Production on the series has taken about 14 months, with episodes being shot concurrently on several of the studio’s 26 stages.

“We have multiple stages with multiple animators, and at any time we could have multiple episodes shot at the same time,” explains Towner. “It makes sense for us to set up and light a location, like the ‘SuperMansion’ kitchen where we have reoccurring scenes throughout the entire series. We just light it and keep it up.”

The Stoopid Buddy team is excited about working with free streaming service Crackle on the project. “Crackle loved the show and that was the biggest thing for us,” says Wells. “The creative interactions with them have been great. They instantly said ‘We think this is a 22-minute show. We want to give you guys 13 episodes to let it breathe.’ It just felt like the right home for this thing.”

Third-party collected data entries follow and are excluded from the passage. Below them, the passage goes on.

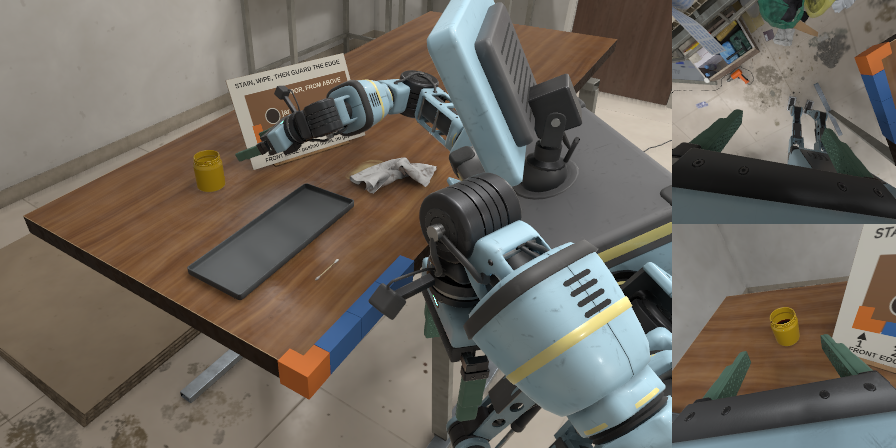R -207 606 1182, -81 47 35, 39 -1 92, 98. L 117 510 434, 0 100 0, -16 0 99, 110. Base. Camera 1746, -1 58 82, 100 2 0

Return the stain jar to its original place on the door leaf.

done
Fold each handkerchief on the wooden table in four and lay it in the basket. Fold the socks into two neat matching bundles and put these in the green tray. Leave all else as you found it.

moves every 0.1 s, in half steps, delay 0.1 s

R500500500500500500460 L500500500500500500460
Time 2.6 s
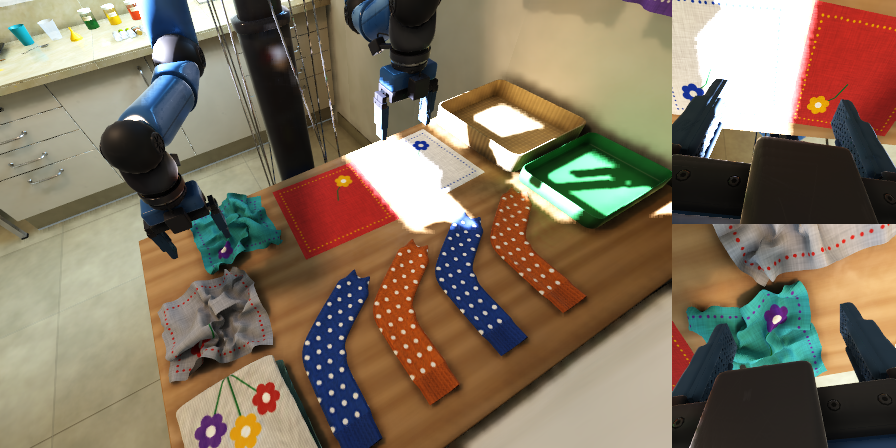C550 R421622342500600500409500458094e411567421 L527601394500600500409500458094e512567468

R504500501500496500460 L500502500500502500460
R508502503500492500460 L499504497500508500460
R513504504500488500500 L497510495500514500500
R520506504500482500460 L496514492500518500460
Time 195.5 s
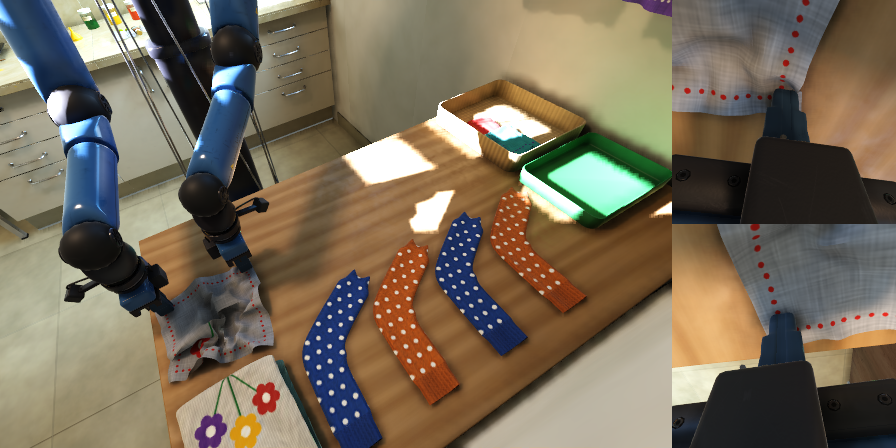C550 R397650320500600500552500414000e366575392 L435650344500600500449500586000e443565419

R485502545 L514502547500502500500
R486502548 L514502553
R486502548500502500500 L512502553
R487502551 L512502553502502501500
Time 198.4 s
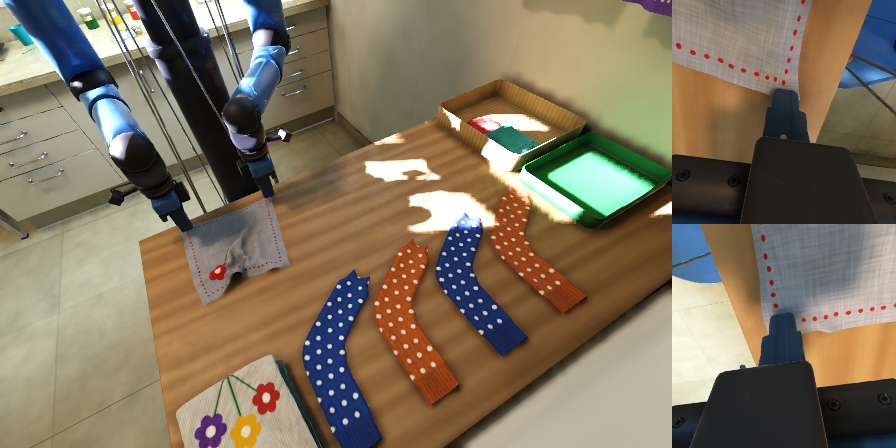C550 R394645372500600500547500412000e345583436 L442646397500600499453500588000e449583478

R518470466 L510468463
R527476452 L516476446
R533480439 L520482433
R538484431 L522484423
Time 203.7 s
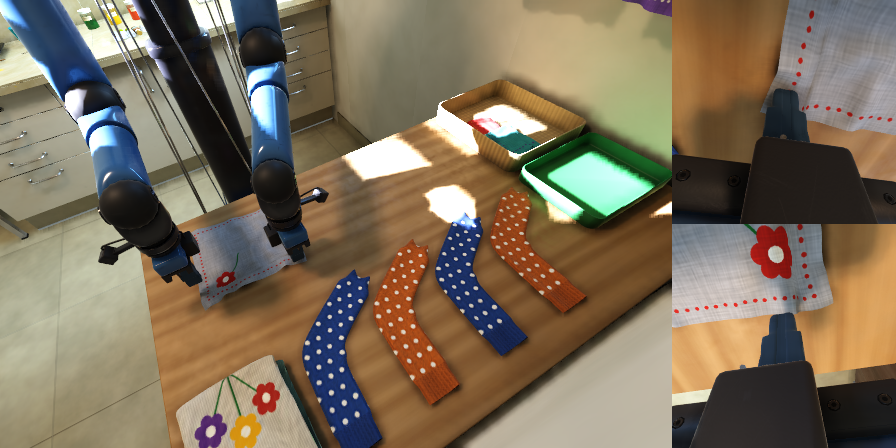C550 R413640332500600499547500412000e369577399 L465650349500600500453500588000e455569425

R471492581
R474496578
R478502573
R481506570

“We love being on the ground floor of new networks as well,” adds Towner. “Like when ‘Robot Chicken’ first came out, that was just as Adult Swim was getting up. We hope this show can help put Crackle on the map and lead to a lot more exciting projects with them.”

It’s too soon to know if there will be a second season, but they are bouncing around ideas for scripts. In the meantime, Stoopid Buddy Stoodios has plenty to keep its artists busy, including an eighth season of “Robot Chicken” premiering later this month.

“A lot of different projects are happening right now,” says Towner. “We just did a Web series with Bratz, which was really cool. We’re doing a 2D animated show with WWE’s Camp WWE and that’s a new horizon for us. And then there are a bunch of projects we can’t talk about yet. We’re really lucky.”